Sensação do incorruptível dardejar da vida

no rosto de cada nanossegundo

no poro de cada biela de lembrança

no pulsar do sangue sob guante

da emoção do minucioso reviver da trégua

dentes do incisivo tempo cravados

(como pregos no caixão) no osso insolúvel do espaço

onde medra paixão desesperada

impetuosamente à tona desencarnada

solta à súbita rajada das horas

força da farpa dardo do alvo boca da sina

impresumida trama

que o acaso delineia

a partir da data do choro

para a do túmulo

(campa definitiva

de toda criatura).

 

lince do olhar faminto panteras do espírito

em regozijo lento rasgar de tigres

(que se nutriam de nossas utopias)

animal do tempo em tocaia árida presa

do instinto que não separa hora do trânsito.

 

       (O mundo existe para conduzir ao Livro

       – um livro não começa nem termina, simula).

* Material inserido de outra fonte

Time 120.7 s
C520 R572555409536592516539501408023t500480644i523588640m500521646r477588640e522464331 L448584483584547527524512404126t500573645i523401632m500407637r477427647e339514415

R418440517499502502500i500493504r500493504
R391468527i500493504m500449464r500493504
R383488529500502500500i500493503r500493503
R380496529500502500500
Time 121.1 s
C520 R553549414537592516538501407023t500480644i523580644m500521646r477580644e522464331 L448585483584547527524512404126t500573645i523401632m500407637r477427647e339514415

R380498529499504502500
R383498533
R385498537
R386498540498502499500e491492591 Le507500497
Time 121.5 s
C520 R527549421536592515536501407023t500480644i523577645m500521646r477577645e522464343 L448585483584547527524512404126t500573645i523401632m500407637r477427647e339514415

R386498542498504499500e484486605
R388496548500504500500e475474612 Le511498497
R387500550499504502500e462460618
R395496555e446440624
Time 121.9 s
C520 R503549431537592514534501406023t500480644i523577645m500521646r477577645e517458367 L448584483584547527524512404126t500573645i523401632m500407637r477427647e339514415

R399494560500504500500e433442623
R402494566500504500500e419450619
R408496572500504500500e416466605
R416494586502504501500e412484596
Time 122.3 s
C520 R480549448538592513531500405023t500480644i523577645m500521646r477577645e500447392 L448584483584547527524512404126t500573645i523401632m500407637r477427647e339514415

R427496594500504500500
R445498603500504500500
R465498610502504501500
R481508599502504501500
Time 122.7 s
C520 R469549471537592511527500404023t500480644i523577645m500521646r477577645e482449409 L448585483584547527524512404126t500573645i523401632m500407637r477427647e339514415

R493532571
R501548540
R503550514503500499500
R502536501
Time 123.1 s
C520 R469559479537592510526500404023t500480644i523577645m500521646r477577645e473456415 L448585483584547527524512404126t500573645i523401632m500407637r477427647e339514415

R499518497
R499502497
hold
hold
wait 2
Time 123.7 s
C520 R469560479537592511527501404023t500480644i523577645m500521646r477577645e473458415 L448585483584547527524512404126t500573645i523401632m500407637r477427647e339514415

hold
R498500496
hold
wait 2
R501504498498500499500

                                 Mallarmé

 

Selvagem e ubíquo abate dos pêndulos

horas de areia desmoronando

tropel sem peias da besta cronológica

inaugurando o trânsito cruel das coisas

coração arrancado do escombro

                                     víscera do abandono

rumor de fêmur do escuro esqueleto de Deus

exposta como fratura Sua sede da criatura

 

antes navegante ou ave, cesto de vento

vime do ar preso na ébria gávea

antes habitante

                dos desnudos caminhos sem ventre ou rumo

incessante teu corpo atado a mim

por instantes de cetim

avaros momentos vitais impunes

pela comunhão infatigável das horas

pelos laços insubstituíveis do êxtase

pelas indomáveis cadeias da carne

 

             apenas teu corpo agora partido

                                   (tampo da bacia do tempo)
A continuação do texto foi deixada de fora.